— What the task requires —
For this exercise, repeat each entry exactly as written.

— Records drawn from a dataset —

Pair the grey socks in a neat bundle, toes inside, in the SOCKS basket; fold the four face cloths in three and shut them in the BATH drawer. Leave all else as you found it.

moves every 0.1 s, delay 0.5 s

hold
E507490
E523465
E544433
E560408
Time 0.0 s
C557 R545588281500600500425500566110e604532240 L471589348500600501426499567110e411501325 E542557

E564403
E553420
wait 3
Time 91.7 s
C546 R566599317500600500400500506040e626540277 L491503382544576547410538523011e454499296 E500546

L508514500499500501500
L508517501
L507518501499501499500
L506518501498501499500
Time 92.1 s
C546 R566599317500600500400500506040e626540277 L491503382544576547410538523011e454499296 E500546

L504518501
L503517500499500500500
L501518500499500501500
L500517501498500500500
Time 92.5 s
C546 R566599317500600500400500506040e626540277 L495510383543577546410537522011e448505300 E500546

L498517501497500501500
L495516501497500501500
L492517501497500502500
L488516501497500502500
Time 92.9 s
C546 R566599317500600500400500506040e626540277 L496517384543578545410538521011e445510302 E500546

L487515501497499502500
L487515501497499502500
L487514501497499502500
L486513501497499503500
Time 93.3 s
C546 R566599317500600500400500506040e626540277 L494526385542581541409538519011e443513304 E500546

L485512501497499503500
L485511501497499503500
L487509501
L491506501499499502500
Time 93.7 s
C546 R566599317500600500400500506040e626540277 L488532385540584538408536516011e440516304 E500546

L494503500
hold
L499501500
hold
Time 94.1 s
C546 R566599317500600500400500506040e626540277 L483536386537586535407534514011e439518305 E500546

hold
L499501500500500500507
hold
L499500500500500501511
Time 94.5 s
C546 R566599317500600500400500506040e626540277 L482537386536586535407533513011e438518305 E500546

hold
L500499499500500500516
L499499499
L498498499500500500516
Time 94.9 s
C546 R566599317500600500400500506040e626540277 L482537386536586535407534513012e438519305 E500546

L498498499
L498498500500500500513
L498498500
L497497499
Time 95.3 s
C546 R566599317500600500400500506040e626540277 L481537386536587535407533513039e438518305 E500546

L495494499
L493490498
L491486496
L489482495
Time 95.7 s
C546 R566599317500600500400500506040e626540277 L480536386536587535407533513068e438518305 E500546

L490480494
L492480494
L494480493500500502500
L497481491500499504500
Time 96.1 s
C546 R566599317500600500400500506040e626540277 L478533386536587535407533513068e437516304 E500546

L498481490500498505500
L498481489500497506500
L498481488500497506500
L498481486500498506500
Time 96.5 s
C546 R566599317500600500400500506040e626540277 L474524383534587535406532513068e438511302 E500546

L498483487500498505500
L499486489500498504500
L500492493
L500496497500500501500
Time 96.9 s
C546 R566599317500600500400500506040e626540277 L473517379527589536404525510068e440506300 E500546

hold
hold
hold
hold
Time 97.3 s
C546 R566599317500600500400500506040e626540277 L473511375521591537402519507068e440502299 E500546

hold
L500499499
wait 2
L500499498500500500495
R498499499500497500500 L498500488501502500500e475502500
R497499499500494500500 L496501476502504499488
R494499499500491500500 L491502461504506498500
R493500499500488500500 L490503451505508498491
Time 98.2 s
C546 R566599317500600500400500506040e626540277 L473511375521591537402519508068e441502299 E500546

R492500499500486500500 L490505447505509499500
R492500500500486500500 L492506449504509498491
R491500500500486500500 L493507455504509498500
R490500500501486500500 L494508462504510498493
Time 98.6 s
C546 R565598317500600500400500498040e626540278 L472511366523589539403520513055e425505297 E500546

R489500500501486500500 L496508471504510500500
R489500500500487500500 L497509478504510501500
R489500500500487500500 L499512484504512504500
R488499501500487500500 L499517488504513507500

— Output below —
Pair the grey socks in a neat bundle, toes inside, in the SOCKS basket; fold the four face cloths in three and shut them in the BATH drawer. Leave all else as you found it.

moves every 0.1 s, delay 0.5 s

hold
E507490
E523465
E544433
E560408
Time 0.0 s
C557 R545588281500600500425500566110e604532240 L471589348500600501426499567110e411501325 E542557

E564403
E553420
wait 3
Time 91.7 s
C546 R566599317500600500400500506040e626540277 L491503382544576547410538523011e454499296 E500546

L508514500499500501500
L508517501
L507518501499501499500
L506518501498501499500
Time 92.1 s
C546 R566599317500600500400500506040e626540277 L491503382544576547410538523011e454499296 E500546

L504518501
L503517500499500500500
L501518500499500501500
L500517501498500500500
Time 92.5 s
C546 R566599317500600500400500506040e626540277 L495510383543577546410537522011e448505300 E500546

L498517501497500501500
L495516501497500501500
L492517501497500502500
L488516501497500502500
Time 92.9 s
C546 R566599317500600500400500506040e626540277 L496517384543578545410538521011e445510302 E500546

L487515501497499502500
L487515501497499502500
L487514501497499502500
L486513501497499503500
Time 93.3 s
C546 R566599317500600500400500506040e626540277 L494526385542581541409538519011e443513304 E500546

L485512501497499503500
L485511501497499503500
L487509501
L491506501499499502500
Time 93.7 s
C546 R566599317500600500400500506040e626540277 L488532385540584538408536516011e440516304 E500546

L494503500
hold
L499501500
hold
Time 94.1 s
C546 R566599317500600500400500506040e626540277 L483536386537586535407534514011e439518305 E500546

hold
L499501500500500500507
hold
L499500500500500501511
Time 94.5 s
C546 R566599317500600500400500506040e626540277 L482537386536586535407533513011e438518305 E500546

hold
L500499499500500500516
L499499499
L498498499500500500516
Time 94.9 s
C546 R566599317500600500400500506040e626540277 L482537386536586535407534513012e438519305 E500546

L498498499
L498498500500500500513
L498498500
L497497499
Time 95.3 s
C546 R566599317500600500400500506040e626540277 L481537386536587535407533513039e438518305 E500546

L495494499
L493490498
L491486496
L489482495
Time 95.7 s
C546 R566599317500600500400500506040e626540277 L480536386536587535407533513068e438518305 E500546

L490480494
L492480494
L494480493500500502500
L497481491500499504500
Time 96.1 s
C546 R566599317500600500400500506040e626540277 L478533386536587535407533513068e437516304 E500546

L498481490500498505500
L498481489500497506500
L498481488500497506500
L498481486500498506500
Time 96.5 s
C546 R566599317500600500400500506040e626540277 L474524383534587535406532513068e438511302 E500546

L498483487500498505500
L499486489500498504500
L500492493
L500496497500500501500
Time 96.9 s
C546 R566599317500600500400500506040e626540277 L473517379527589536404525510068e440506300 E500546

hold
hold
hold
hold
Time 97.3 s
C546 R566599317500600500400500506040e626540277 L473511375521591537402519507068e440502299 E500546

hold
L500499499
wait 2
L500499498500500500495
R498499499500497500500 L498500488501502500500e475502500
R497499499500494500500 L496501476502504499488
R494499499500491500500 L491502461504506498500
R493500499500488500500 L490503451505508498491
Time 98.2 s
C546 R566599317500600500400500506040e626540277 L473511375521591537402519508068e441502299 E500546

R492500499500486500500 L490505447505509499500
R492500500500486500500 L492506449504509498491
R491500500500486500500 L493507455504509498500
R490500500501486500500 L494508462504510498493
Time 98.6 s
C546 R565598317500600500400500498040e626540278 L472511366523589539403520513055e425505297 E500546

R489500500501486500500 L496508471504510500500
R489500500500487500500 L497509478504510501500
R489500500500487500500 L499512484504512504500
R488499501500487500500 L499517488504513507500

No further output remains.